Thanks, seems like it might be best to train individual runs for each of the complex with particles picked. I still worry that, especially small stuff or things that are clumped, you will miss views by manual picking whereas blob/template is obviously less biased.

You can run the micrographs through topaz denoise before manual picking. In my experience it produces micrographs that are much easier to manually pick than simple low-pass filtering, and you can often find less obvious orientations more easily.

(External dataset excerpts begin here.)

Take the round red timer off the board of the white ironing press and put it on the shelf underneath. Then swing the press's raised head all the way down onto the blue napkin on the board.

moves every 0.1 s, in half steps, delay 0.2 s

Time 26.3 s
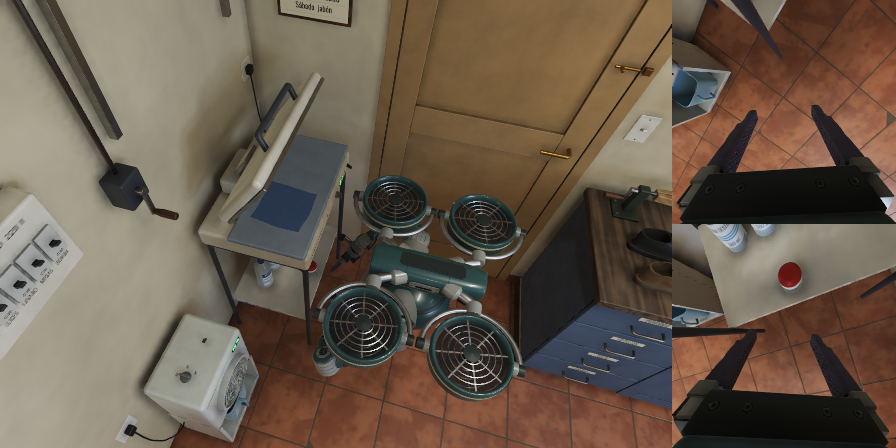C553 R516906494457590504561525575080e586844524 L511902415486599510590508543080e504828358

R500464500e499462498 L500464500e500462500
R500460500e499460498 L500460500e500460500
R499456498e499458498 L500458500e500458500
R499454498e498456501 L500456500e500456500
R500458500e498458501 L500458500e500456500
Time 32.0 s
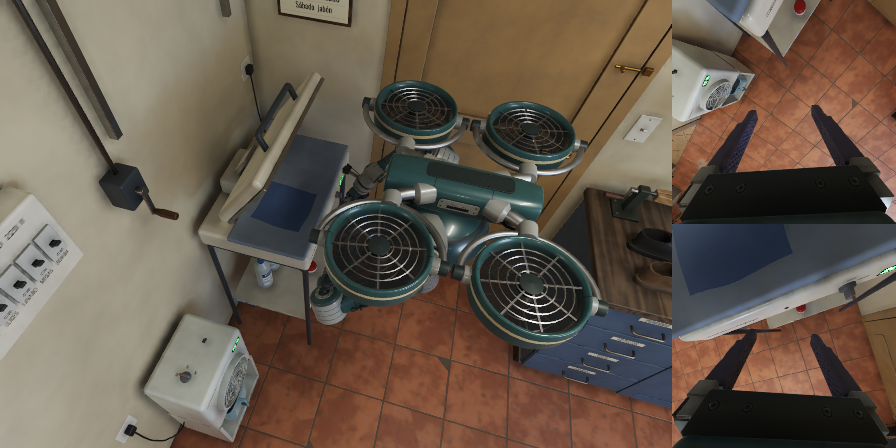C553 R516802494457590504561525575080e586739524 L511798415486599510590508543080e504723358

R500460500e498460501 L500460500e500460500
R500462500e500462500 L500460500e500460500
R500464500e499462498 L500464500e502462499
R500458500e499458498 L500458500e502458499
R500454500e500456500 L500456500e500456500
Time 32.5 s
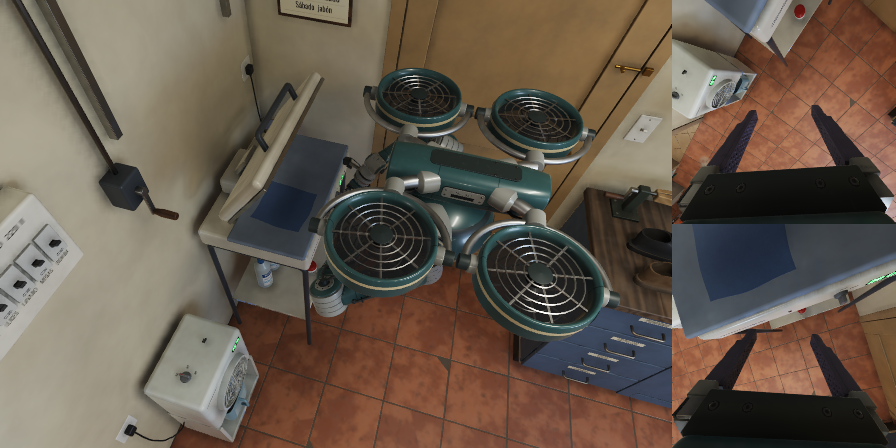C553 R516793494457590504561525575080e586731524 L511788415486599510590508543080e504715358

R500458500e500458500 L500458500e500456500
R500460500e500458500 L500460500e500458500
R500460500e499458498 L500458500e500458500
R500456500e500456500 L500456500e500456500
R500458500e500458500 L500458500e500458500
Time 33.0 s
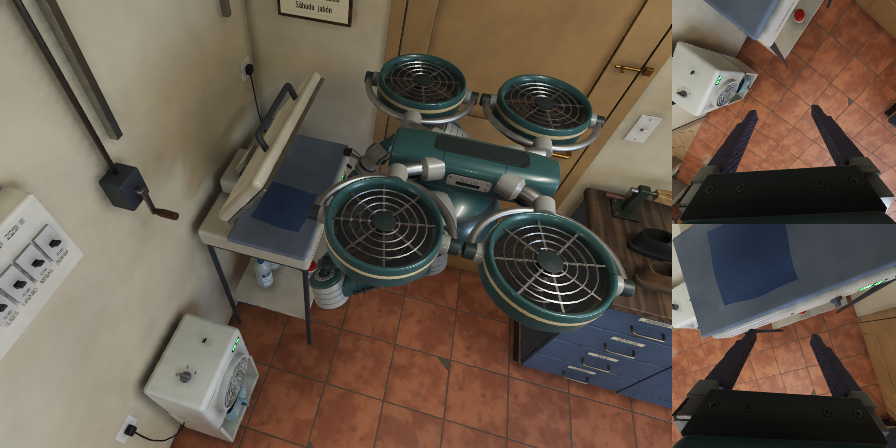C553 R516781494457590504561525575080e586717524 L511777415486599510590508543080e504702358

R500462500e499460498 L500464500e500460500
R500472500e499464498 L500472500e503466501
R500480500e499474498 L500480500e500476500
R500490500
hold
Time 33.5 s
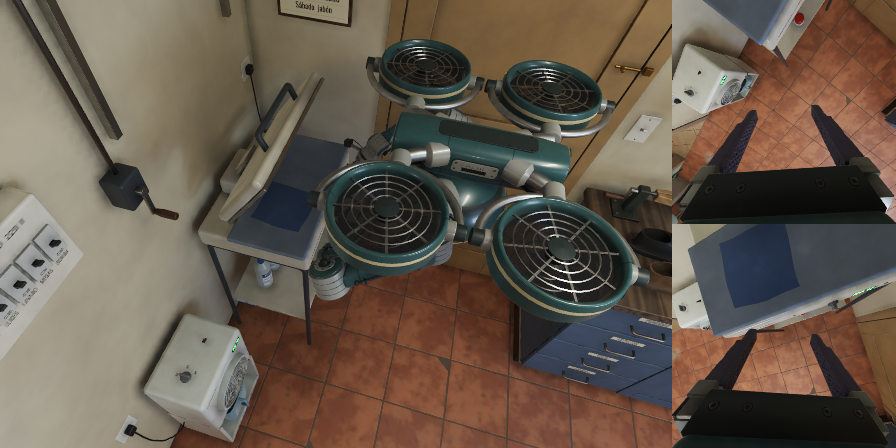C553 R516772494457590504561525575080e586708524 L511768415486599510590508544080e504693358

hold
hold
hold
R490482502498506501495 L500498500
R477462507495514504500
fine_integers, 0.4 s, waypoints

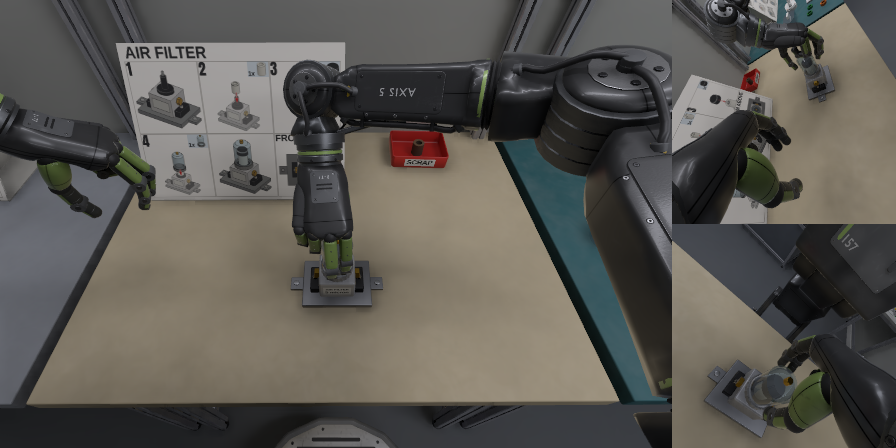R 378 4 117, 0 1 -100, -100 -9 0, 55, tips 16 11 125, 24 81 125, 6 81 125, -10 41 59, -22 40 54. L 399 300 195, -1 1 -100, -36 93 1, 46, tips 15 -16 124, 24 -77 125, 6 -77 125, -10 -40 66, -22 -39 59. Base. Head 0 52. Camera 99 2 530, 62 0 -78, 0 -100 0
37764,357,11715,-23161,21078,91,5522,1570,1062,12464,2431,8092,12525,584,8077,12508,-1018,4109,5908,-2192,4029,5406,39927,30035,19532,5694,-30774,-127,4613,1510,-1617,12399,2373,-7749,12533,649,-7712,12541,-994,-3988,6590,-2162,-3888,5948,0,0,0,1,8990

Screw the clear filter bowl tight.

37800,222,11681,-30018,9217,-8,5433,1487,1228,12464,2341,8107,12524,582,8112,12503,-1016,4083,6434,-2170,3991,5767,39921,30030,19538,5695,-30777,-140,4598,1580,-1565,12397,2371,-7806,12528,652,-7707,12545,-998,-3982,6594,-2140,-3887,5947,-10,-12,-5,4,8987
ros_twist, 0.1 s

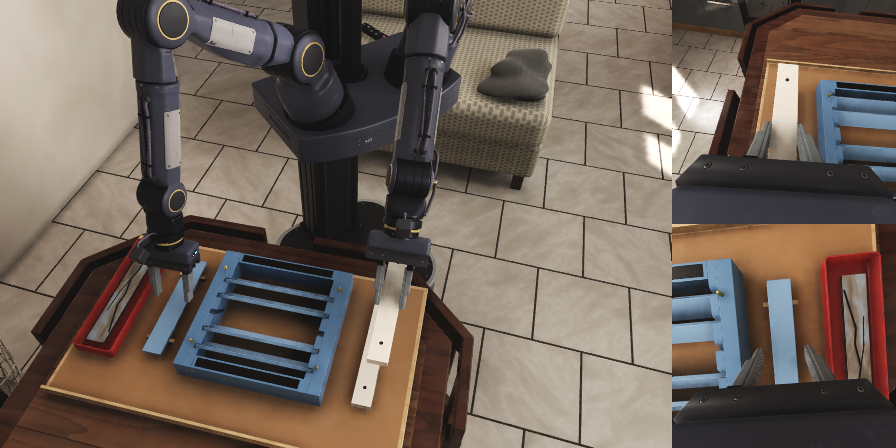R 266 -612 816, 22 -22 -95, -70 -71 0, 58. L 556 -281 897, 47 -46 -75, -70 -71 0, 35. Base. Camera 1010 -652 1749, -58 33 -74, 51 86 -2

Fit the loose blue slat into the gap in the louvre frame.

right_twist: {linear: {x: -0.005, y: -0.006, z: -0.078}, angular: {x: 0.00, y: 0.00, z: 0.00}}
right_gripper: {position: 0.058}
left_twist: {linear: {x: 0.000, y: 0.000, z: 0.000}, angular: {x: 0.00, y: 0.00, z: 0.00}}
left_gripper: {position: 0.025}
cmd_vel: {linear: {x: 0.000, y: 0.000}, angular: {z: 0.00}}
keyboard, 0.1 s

Also note that topaz learns to distinguish particles from background by “looking” at very few pixels. This message contains relevant info, the rest you can find in the help bubbles of the topaz GUI to figure out. In the “train” section, hover the mouse over the “Particle radius” blue parameter, and it will explain that the radius in pixels around the training coordinate defines what to consider as “particle” versus “background” further away from this radius. The default value of this parameter is very small: 3 pixels. So, if I understand this correctly, it shouldn’t matter too much that you miss certain views in manual picking, as long as they have a similar pixel value distributions as other views (sufficiently different compared to the background, I suppose). Again if I understand correctly, this is why the downsampling factor is one of the most important parameters, and presumably one could compensate for insufficient downsampling by increasing the particle radius (but in terms of computational efficiency, it is better to keep the radius small and downsample more to bring the particle size in the ballpark of this small radius: this will produce smaller micrographs, which will take less time to train and pick).